Let’s down the ante. Wagner Comms has a Sarnoff of 334 and Metcalfe of 111,556. This gives it a more manageable Reed figure. It’s a mere 34, 996, 011, 596, 528, 200, 000, 000, 000, 000, 000, 000, 000, 000, 000, 000, 000, 000, 000, 000, 000, 000, 000, 000, 000, 000, 000, 000, 000, 000, 000, 000, 000, 000.
Canuckflack is lower on the PowerPR index but has a higher subscribership (an object lesson in the weakness of the index if ever there was one). Sarnoff 535, Metcalfe 286,225 and Reed of 112,472, 844, 863, 580, 000, 000, 000, 000, 000, 000, 000, 000, 000, 000, 000, 000, 000, 000, 000, 000, 000, 000, 000, 000, 000, 000, 000, 000, 000, 000, 000, 000, 000, 000, 000, 000, 000, 000, 000, 000, 000, 000, 000, 000, 000, 000, 000, 000, 000, 000, 000, 000, 000.
Wow. This webpage would be borked too if I hadn’t put those spaces beween the zeroes.
Time. Travel. Communication. Entertainment.
I need to stop going ‘wow’. We’ve had a bit of number-related fun. Let’s think for a second. It’s hardly surprising that we’ve yet to embrace Web 2.0. These numbers scare the willies out of us. They are astronomical. But then, when newspapers came about, there must have been some brave soul who put the first ad in there. Same for broadcast: who put out the first commercial on radio, or TV? Who had balls enough to dip them in the cold waters of what was then ‘new media’? I’m talking advertisements here because, well, PR is probably more difficult to quantify in terms of who was influencing the influencers, so to speak.*
The first paid-for British TV ad was for Gibbs toothpaste – and, by the miracle of YouTube, here it is!
Its style is jerky and uncertain. Hardly surprising. It was after all a step into the unknown.
The first British radio commercial was for Birds Eye foods in 1973. Sadly there is even less information about that online (we need an audio equivalent of YouTube). My guess is that it was slightly more sophisticated by comparison.
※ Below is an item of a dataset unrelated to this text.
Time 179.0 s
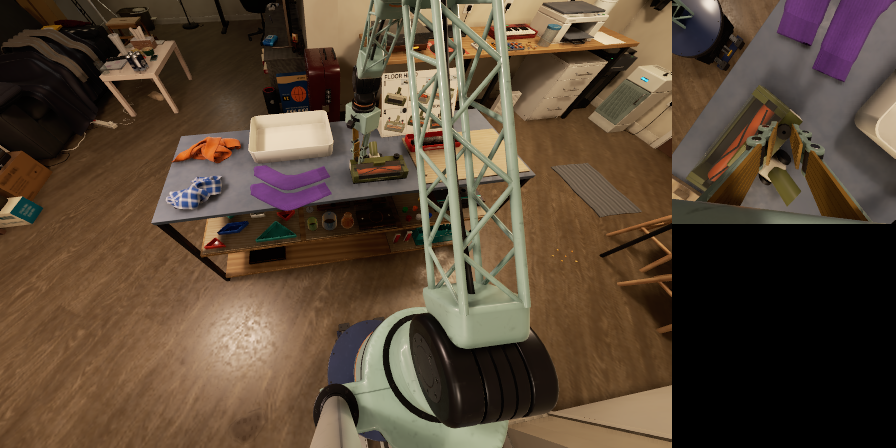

The first clickable banner ad was sold in 1973 by Global Network Navigator (GNN), to law firm Heller Ehrman LLP, when the total domain name database registered 4,000.
Beam myself into the future
These were all the acts of people with the foresight to see that the new media was simply another vehicle for promotion. And yet, even though they ramped up through the multiples of network numbers, they all started at a very early time in every media. Was the risk any less? The numbers were certainly smaller.
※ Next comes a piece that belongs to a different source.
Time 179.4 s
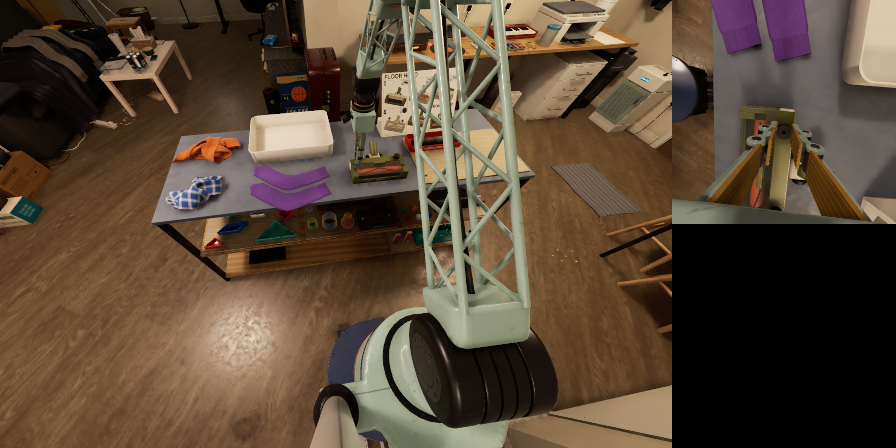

Web 2.0 is here now. It’s massive, and massively interactive. Quantitatively and qualitatively it is different. I cannot deny that the other day I read some broadsheets and the thought crossed my mind that the high quality of journalism displayed was a strong argument simply to concentrate on the industry-strength solutions, that is, the huge influence and comparatively low popularity of more traditional media. Perhaps we really shouldn’t get involved with the amateur rumour-as-fact blogosphere, and just let them talk amongst themselves while we get on with real jobs in the real world.
We’re charging our battery
But then, what would we lose? Action could provide us with so much. It could even cause us to lose so much. Inaction will certainly cause us to lose out. Perhaps we should stop worrying about the figures, get our heads down and just go for it.
* Advertising and PR are difficult to categorise anyway. Who’s to say what the first examples were? Signs painted on walls in Babylonia could have been the first adverts, but then again so could any cave paintings, which probably said “This is our domain” or “We have magic” or “Ouch, I wish I’d been more careful with that axe.”